Recensione a “The Politics of Anthropocene” (J.S. Dryzek, J. Pickering)

L’era geologica attuale – l’Olocene – inizia circa dodicimila anni fa. Nel corso di questo periodo di relativa stabilità del pianeta Terra, homo sapiens raggiunge una posizione di dominio sulle altre specie viventi e il controllo dell’ambiente che lo circonda – al punto che taluni ritengono sia più corretto definire con il termine “Antropocene” l’era geologica attuale. Cosa accade nel momento in cui questa stabilità viene meno, minacciata da fenomeni globali come le pandemie o il “global warming”? Le strutture politiche ed economiche moderne sono in grado di fronteggiare le nuove sfide globali? Hanno cioè la capacità di resilienza e di trasformazione necessarie per far fronte ai cambiamenti globali?

 

L’era geologica attuale – l’Olocene – inizia circa dodicimila anni fa. Nel corso di questo periodo di relativa stabilità del pianeta Terra, homo sapiens raggiunge una posizione di dominio sulle altre specie viventi e il pieno controllo dell’ambiente che lo circonda – al punto che taluni ritengono sia più corretto parlare di una nuova era geologica: l’“Antropocene” – l’era degli uomini.

Muovono da questa premessa Dryzek e Pickering, nel loro ultimo libro, formulando la seguente osservazione critica: fino a che punto le strutture politiche, economiche e sociali della modernità, sono in grado di fronteggiare cambiamenti repentini, inaspettati e su scala globale?
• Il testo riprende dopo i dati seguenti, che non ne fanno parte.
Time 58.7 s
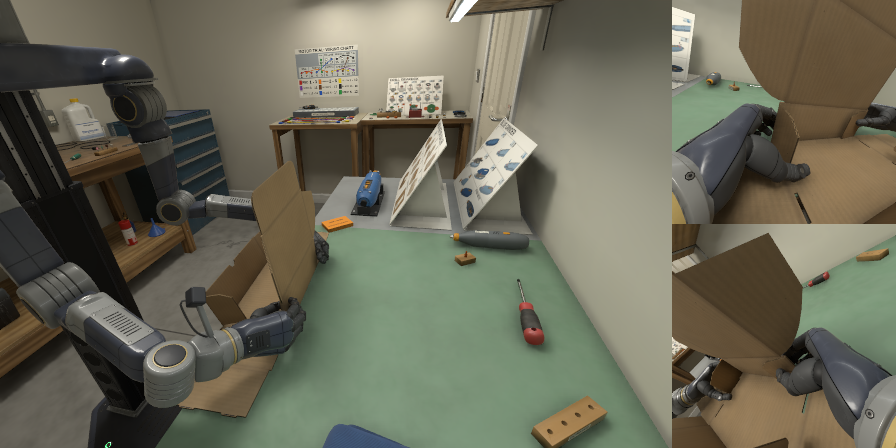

In altre parole, possono strutture organizzative nate in un contesto di tendenziale stabilità, sufficienti capacità di resilienza sufficienti e potenzialità di trasformazione tali da far fronte a fenomeni come le pandemie o il riscaldamento globale?

Il punto critico, secondo gli autori, è che la struttura alla base dei mercati e dei governi moderni è stata pensata per dare priorità a contingenze economiche, fenomeni di breve periodo, irrilevanti se posti a confronto con mutamenti di lungo corso, come quelli di natura ambientale, del cui impatto abbiamo percezione solamente in epoca recente.

Per sopravvivere a sé stesse, le infrastrutture politiche ed economiche dovranno sviluppare quella che Dryzek e Pickering chiamano “ecological reflexivity” – ossia la capacità di adattamento rapido ai segnali trasmessi dal Pianeta Terra. Ciò dovrebbe tradursi, per un verso, nel rafforzamento di alcuni pilastri delle democrazie occidentali: la sostenibilità, la partecipazione democratica e la giustizia, per esempio. Per altro verso, la capacità di adattamento dovrebbe tendere verso una maggiore destrutturazione dei centri di potere, riavvicinando questi ultimi ai territori, sviluppando così sistemi decisionali democratici di prossimità.